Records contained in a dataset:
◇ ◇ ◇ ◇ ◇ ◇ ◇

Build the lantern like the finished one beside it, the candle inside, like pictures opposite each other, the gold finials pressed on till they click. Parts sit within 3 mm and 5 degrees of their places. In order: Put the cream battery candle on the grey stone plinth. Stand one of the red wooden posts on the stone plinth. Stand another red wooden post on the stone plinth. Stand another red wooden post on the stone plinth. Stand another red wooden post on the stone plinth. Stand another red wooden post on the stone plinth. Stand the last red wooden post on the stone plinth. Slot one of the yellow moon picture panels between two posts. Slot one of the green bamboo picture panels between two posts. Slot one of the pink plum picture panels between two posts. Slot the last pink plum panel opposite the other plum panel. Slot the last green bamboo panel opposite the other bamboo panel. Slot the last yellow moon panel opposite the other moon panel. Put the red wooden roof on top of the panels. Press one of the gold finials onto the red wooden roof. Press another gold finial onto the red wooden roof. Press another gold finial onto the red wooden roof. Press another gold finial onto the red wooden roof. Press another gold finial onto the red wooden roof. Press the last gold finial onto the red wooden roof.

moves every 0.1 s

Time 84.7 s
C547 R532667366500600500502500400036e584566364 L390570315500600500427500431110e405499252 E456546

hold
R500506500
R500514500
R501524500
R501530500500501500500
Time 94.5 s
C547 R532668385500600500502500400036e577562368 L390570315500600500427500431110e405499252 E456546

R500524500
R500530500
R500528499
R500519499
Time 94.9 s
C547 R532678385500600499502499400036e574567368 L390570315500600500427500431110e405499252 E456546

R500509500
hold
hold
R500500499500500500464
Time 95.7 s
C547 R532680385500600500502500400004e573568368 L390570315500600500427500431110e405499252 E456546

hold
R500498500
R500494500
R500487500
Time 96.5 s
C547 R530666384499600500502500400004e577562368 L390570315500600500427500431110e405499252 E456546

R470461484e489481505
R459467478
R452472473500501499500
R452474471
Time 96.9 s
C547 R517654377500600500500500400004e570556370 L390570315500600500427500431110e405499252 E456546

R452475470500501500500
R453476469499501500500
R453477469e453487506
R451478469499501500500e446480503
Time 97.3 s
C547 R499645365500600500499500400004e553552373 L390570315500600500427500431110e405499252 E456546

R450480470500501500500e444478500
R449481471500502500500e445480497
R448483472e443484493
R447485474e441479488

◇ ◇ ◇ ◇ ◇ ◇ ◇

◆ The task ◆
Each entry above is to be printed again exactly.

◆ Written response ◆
Build the lantern like the finished one beside it, the candle inside, like pictures opposite each other, the gold finials pressed on till they click. Parts sit within 3 mm and 5 degrees of their places. In order: Put the cream battery candle on the grey stone plinth. Stand one of the red wooden posts on the stone plinth. Stand another red wooden post on the stone plinth. Stand another red wooden post on the stone plinth. Stand another red wooden post on the stone plinth. Stand another red wooden post on the stone plinth. Stand the last red wooden post on the stone plinth. Slot one of the yellow moon picture panels between two posts. Slot one of the green bamboo picture panels between two posts. Slot one of the pink plum picture panels between two posts. Slot the last pink plum panel opposite the other plum panel. Slot the last green bamboo panel opposite the other bamboo panel. Slot the last yellow moon panel opposite the other moon panel. Put the red wooden roof on top of the panels. Press one of the gold finials onto the red wooden roof. Press another gold finial onto the red wooden roof. Press another gold finial onto the red wooden roof. Press another gold finial onto the red wooden roof. Press another gold finial onto the red wooden roof. Press the last gold finial onto the red wooden roof.

moves every 0.1 s

Time 84.7 s
C547 R532667366500600500502500400036e584566364 L390570315500600500427500431110e405499252 E456546

hold
R500506500
R500514500
R501524500
R501530500500501500500
Time 94.5 s
C547 R532668385500600500502500400036e577562368 L390570315500600500427500431110e405499252 E456546

R500524500
R500530500
R500528499
R500519499
Time 94.9 s
C547 R532678385500600499502499400036e574567368 L390570315500600500427500431110e405499252 E456546

R500509500
hold
hold
R500500499500500500464
Time 95.7 s
C547 R532680385500600500502500400004e573568368 L390570315500600500427500431110e405499252 E456546

hold
R500498500
R500494500
R500487500
Time 96.5 s
C547 R530666384499600500502500400004e577562368 L390570315500600500427500431110e405499252 E456546

R470461484e489481505
R459467478
R452472473500501499500
R452474471
Time 96.9 s
C547 R517654377500600500500500400004e570556370 L390570315500600500427500431110e405499252 E456546

R452475470500501500500
R453476469499501500500
R453477469e453487506
R451478469499501500500e446480503
Time 97.3 s
C547 R499645365500600500499500400004e553552373 L390570315500600500427500431110e405499252 E456546

R450480470500501500500e444478500
R449481471500502500500e445480497
R448483472e443484493
R447485474e441479488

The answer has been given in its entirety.